It would be useful if there were an option to at least add an accession number relating to each reported code cell, or to be able to override perhaps override cell run numbers with the code cell accession number?

I already was wondering why no one ever requested this feature, since the execution count formatting becomes quite useless when using tools like nbstripout to keep the git history cleaner🤔
I just thought everyone is using nbQA by now since it supports a lot more tools. 😅

The only advantage flake8-nb has over nbQA (at the moment and as far as I know), is the use of cell-tags to fine tune the reports. Which is aimed at educational material (tutorial/lecture/book), to show off and explain bad practices/code without the CI failing.

That said I started a branch for this feature, so users can easily switch reporting style by adding the --use-cell-nr-format flag.

Re: the branch featuring --use-cell-nr-format, I don't see that anywhere? Nor a PR that has since added it to main?

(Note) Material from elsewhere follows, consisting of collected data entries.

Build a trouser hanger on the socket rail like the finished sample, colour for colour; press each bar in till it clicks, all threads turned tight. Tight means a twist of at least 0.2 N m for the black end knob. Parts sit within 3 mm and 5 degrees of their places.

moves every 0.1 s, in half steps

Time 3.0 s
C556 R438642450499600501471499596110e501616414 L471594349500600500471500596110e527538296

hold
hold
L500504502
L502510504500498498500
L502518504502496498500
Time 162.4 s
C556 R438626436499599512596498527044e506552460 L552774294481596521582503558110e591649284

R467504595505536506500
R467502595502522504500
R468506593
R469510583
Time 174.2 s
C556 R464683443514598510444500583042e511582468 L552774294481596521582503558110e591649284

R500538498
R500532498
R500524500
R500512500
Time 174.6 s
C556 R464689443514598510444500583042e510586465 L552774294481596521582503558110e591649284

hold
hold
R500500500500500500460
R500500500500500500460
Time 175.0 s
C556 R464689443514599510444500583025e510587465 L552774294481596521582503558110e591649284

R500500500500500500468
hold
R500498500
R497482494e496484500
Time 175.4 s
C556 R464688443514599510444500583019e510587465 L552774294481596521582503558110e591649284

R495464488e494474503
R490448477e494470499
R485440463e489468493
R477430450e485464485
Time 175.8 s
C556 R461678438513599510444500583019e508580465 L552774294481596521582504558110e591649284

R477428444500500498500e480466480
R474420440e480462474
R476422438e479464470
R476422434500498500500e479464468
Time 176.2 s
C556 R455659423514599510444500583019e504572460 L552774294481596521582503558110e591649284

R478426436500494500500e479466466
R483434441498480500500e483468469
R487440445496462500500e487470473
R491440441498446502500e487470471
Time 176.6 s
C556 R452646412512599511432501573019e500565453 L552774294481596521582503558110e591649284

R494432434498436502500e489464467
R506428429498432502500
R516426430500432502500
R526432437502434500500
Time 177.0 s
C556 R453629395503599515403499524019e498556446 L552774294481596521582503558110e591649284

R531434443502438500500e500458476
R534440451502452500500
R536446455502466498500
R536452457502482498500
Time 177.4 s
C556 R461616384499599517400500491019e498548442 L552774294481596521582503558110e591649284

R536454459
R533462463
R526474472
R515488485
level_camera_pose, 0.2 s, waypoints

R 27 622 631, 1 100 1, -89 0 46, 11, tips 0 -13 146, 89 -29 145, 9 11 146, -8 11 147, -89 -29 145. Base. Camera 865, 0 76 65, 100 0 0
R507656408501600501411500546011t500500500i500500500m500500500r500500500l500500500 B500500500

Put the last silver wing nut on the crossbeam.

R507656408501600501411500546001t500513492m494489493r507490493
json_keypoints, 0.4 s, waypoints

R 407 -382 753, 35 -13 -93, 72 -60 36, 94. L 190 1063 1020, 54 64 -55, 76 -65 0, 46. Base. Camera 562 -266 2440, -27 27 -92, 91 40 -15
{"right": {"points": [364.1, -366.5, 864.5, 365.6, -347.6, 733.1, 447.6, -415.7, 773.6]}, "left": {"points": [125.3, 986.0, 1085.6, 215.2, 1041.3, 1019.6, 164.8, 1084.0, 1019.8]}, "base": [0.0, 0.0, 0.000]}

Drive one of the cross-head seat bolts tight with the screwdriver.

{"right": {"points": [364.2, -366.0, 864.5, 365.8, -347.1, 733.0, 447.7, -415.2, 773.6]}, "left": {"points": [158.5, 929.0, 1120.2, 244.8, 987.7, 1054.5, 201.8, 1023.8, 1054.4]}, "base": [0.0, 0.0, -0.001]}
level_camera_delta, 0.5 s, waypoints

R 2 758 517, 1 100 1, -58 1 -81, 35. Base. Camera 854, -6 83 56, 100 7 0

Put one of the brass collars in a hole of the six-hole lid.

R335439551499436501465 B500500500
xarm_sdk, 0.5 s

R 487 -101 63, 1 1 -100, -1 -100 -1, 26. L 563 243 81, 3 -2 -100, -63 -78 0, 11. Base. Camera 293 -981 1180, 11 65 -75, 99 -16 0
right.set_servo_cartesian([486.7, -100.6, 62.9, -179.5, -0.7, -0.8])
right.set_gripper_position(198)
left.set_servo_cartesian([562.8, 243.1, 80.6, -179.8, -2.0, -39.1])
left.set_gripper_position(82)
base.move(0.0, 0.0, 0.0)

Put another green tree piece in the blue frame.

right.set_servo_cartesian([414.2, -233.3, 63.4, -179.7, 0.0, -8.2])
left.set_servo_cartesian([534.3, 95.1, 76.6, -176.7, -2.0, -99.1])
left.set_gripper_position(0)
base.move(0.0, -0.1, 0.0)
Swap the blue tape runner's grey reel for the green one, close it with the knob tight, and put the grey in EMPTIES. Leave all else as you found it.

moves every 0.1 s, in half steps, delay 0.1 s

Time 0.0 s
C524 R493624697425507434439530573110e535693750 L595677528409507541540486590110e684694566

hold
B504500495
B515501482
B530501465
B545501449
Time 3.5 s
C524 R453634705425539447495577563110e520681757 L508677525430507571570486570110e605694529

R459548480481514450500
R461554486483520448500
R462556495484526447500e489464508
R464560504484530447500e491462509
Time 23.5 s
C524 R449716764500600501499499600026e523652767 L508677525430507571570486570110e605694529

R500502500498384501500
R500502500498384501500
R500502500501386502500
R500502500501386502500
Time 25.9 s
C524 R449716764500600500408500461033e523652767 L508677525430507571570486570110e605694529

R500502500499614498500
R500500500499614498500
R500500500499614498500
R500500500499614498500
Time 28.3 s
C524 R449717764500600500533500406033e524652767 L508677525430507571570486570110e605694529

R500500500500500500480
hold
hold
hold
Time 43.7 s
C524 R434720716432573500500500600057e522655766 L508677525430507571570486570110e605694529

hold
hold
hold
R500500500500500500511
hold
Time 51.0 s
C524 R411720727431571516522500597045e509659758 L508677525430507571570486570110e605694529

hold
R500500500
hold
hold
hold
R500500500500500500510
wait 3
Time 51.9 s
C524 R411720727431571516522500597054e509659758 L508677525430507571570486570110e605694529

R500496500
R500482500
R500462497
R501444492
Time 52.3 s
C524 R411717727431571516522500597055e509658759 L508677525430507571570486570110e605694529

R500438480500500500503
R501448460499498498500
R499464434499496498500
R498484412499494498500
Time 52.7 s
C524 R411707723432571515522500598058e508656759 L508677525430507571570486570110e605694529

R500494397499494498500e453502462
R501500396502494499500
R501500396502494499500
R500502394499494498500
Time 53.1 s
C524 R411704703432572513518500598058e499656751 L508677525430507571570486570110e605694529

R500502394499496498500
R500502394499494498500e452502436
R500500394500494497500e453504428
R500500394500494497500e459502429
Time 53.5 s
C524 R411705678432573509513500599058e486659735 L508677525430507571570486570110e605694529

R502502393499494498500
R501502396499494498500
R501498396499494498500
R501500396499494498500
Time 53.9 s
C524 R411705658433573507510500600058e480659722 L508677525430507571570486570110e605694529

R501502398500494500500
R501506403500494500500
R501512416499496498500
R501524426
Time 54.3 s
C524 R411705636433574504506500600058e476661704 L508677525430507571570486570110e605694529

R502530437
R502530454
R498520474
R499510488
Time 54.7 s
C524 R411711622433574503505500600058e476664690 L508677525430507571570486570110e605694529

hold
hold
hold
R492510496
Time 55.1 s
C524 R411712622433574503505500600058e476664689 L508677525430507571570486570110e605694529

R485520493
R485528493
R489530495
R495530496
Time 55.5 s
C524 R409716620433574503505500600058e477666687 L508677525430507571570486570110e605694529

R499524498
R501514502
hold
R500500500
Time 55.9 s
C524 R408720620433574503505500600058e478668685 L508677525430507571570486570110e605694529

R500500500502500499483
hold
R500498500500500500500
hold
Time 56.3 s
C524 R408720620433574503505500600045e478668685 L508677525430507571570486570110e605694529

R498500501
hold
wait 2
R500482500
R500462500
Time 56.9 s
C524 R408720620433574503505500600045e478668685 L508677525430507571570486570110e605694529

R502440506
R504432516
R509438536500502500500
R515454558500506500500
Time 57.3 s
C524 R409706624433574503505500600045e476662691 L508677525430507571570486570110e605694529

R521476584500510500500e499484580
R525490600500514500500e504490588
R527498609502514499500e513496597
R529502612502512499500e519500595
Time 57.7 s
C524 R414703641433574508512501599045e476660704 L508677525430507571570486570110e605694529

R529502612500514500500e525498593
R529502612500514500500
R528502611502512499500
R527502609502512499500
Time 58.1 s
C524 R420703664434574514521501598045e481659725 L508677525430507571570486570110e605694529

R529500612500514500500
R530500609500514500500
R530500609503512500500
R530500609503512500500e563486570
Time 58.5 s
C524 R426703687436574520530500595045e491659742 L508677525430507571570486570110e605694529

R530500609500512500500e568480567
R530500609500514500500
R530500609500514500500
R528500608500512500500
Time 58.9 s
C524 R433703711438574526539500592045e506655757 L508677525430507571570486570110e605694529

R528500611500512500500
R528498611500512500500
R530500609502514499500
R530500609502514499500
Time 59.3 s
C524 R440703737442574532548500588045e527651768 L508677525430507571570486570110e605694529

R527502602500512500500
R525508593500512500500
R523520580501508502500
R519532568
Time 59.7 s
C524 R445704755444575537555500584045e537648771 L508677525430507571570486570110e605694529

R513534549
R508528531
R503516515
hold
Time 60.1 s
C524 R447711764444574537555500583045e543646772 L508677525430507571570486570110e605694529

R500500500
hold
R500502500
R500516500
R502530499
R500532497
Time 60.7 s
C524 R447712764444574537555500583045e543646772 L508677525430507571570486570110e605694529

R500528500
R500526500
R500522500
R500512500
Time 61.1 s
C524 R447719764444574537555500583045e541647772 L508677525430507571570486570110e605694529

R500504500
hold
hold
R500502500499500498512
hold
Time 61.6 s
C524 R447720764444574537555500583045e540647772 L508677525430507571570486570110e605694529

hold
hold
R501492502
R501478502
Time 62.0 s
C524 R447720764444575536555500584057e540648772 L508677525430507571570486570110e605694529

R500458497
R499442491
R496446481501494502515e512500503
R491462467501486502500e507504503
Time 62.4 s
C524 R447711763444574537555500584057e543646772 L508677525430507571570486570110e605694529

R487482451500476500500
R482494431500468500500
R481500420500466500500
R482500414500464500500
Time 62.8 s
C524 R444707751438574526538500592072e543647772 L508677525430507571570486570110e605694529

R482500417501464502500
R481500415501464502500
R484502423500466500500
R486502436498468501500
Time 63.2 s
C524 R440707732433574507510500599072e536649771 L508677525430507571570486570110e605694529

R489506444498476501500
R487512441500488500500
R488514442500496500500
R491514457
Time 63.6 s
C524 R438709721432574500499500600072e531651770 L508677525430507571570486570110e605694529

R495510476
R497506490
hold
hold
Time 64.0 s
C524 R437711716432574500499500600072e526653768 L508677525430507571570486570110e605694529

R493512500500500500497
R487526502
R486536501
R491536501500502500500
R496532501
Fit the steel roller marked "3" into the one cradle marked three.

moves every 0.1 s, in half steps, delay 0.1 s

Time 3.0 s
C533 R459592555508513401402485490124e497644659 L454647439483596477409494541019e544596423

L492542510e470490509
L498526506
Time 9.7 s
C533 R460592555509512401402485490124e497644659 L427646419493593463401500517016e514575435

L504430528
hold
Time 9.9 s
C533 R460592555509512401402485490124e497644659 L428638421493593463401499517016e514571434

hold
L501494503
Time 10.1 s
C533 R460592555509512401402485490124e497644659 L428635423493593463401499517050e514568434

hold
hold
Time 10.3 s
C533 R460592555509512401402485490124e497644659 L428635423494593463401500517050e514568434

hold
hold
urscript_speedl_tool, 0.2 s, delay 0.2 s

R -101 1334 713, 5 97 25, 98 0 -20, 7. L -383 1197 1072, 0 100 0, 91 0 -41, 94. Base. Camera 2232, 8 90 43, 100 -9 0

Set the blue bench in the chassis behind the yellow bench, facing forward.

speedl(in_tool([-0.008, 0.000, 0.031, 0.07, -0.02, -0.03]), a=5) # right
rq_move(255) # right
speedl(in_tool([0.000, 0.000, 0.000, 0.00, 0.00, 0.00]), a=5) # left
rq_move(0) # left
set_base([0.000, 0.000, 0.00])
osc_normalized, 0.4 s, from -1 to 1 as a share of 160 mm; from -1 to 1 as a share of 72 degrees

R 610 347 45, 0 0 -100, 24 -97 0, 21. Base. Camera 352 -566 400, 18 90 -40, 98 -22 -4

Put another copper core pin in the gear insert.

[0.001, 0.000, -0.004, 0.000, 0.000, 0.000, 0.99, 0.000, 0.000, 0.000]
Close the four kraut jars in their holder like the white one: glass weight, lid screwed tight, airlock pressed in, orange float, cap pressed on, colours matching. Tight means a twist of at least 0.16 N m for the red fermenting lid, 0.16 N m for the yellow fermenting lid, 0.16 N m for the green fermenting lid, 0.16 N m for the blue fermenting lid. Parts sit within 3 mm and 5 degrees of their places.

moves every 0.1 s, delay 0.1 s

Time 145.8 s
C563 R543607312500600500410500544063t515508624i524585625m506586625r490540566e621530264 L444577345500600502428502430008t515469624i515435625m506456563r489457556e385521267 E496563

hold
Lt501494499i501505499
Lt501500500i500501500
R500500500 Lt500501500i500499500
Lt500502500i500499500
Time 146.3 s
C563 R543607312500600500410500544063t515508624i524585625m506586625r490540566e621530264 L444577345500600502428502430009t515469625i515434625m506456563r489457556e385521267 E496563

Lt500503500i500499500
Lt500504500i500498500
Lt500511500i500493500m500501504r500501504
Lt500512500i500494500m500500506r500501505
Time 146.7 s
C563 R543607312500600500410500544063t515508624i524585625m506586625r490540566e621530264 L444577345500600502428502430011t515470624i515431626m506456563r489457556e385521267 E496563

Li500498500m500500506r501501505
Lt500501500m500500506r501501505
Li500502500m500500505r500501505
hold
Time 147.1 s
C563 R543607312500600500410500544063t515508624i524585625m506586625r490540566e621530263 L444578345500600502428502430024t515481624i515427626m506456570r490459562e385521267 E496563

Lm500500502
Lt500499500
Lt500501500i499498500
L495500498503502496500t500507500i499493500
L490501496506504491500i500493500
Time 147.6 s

Yeah, I didn't push that branch yet.
Also, after thinking of it a bit --use-cell-nr-format would still lack configure ability since a simple flag would rely on two default formatting strings.
My current drafts implementation examples from the readme:

$ flake8_nb example_notebook.ipynb
example_notebook.ipynb#In[34]:1:31: E231 missing whitespace after ':'
$ flake8_nb --use-cell-nr-format example_notebook.ipynb
example_notebook.ipynb:code_cell#5:1:31: E231 missing whitespace after ':'

In the long run, having an option --notebook-cell-format with a default of "{nb_path}#In[{cell_exec_count}]" would provide users with more freedom to customize the reports. And also leave the possibility to extend it without breaking current behavior.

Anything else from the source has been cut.